2 cups whole wheat flour (I prefer King Arthur brand)
1/3 cup unsweetened applesauce
1/3 cup vegan butter, softened (I used Earth Balance brand)
1 teaspoon sea salt
8 tablespoons ice water
1) Place whole wheat flour, salt, applesauce and butter in food processor and, using the dough blade, pulse until a dough forms. Adding 1 tablespoon of water at a time, pulse until blended.
2) Pour out onto counter, knead a few times and roll out. I 'm lazy, so I roll out the entire doughball - and place it in a 9" pie pan, leaving enough extra hanging over the side to flip over and cover the top of the pot pie - pinching the top to the bottom with water moistened fingers.
3) Bake as pot pie directions indicate. I have frozen whole pot pies and re-baked them, covered in tinfoil, and the crust is still great.

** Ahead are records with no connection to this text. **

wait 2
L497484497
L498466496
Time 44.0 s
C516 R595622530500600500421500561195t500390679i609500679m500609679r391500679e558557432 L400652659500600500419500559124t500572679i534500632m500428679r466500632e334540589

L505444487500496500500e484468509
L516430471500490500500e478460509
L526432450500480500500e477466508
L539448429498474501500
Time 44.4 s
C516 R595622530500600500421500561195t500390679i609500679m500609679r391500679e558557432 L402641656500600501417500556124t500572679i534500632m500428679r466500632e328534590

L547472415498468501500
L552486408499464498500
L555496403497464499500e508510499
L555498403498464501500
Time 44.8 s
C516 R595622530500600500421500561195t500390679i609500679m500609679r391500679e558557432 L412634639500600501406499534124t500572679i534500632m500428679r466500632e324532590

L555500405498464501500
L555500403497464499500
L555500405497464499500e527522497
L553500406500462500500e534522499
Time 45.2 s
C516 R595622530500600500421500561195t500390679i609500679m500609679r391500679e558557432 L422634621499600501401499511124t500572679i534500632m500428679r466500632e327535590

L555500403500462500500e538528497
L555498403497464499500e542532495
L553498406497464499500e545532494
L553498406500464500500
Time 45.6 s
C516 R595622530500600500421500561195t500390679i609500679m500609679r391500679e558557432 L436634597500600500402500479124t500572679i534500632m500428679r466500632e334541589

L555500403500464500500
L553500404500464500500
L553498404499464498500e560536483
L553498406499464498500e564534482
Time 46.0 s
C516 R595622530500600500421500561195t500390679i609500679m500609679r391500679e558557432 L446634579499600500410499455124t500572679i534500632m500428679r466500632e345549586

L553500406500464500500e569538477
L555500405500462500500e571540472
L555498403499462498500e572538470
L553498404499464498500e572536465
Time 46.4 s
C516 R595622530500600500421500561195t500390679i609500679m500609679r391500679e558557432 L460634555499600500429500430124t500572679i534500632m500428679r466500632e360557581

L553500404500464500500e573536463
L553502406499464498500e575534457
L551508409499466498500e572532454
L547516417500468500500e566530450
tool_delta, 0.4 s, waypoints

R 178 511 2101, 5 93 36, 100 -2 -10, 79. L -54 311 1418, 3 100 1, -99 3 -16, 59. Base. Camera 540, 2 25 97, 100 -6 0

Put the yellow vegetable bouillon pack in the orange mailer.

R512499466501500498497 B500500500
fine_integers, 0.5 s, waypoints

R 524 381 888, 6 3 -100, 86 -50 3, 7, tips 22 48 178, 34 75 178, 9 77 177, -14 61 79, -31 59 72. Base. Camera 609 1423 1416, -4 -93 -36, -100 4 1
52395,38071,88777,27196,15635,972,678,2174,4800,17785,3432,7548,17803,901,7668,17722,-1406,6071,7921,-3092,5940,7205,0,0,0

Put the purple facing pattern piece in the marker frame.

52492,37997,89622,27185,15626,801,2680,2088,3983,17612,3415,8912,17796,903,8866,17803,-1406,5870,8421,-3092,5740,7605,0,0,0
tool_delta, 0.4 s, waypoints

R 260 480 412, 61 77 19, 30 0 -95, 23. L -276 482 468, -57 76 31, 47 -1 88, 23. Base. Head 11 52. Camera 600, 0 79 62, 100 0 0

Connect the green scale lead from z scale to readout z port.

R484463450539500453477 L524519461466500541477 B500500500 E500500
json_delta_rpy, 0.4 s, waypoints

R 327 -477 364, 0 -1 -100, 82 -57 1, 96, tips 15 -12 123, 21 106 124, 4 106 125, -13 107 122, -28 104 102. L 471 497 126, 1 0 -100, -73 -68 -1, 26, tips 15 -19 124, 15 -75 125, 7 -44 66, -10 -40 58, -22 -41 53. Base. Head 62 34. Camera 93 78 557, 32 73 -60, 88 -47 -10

Source of recipe: I was inspired to make this recipe after searching for a Healthy and Easy Whole Wheat Pot Pie crust. Too many of the recipes call for loads of oil, butter, shortening- and I knew there had to be a better way. So, after some experimenting, here it is. Super fast and easy to make, with all the ingredients as staples in my pantry and tasting earlier similar to the frozen pot pie crusts I used to eat as an (unhealthy) kid. You could use all applesauce to cut calories even further, and the dough should still be ok.